The pair of numbers could be 21 and 10. Their product 210 and the sum 31.

Initially, P has two choices: 15*14 and 21*10. However, if the numbers were 15 and 14, then S would guess after P didn't, since the sum of 29 allows only one such pair with non-unique product.

To find whether this is the only possible solution, you'd still save a lot of time by writing a computer program. I suspect, there are other solutions.

As far as puzzles go, this variation is more fair than the one posted before. Because solving the other one without a computer program was not a feasible task. I would change the question of the puzzle "What could be the numbers?"

After looking at the other problem posted, I'm not sure if this one is actually any easier...in fact I could solve the other one easier than this one (however that could just be the way I think)...

Second, this is not at all what I got for my answer...I'm confused as to how you made the statement that P has two choices and why those were the only 2 choices P had.
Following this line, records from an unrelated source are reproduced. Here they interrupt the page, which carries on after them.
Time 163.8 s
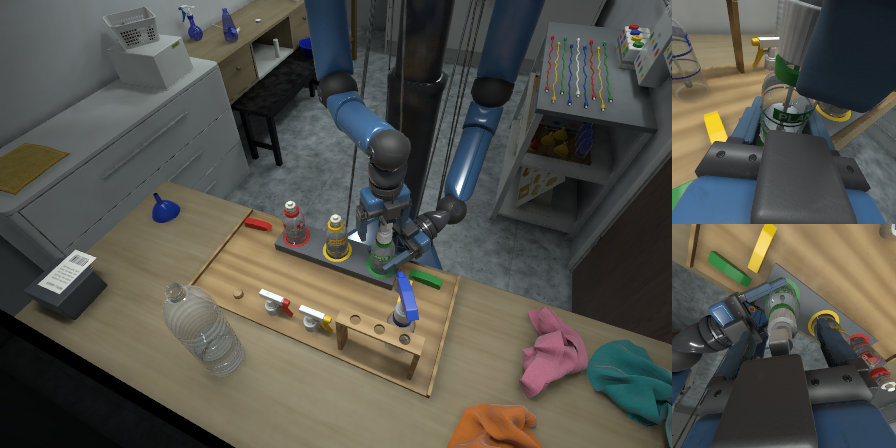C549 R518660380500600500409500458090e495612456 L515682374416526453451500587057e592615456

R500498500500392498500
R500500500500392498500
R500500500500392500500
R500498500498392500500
Unless I have misstated the problem, you over-simplified it...maybe if you walk through how you got the answer...because from what I have found there is only one possible answer to this problem, and it is not the one that you stated...

Initially, P says that he doesn't know the two numbers, which means that his product cannot be the product of 2 distinct factors of the number he was told whose sum is less than 100 (so, they can't be 2 prime numbers...his number cannot be the cube of a prime...or the 4th power of a prime...)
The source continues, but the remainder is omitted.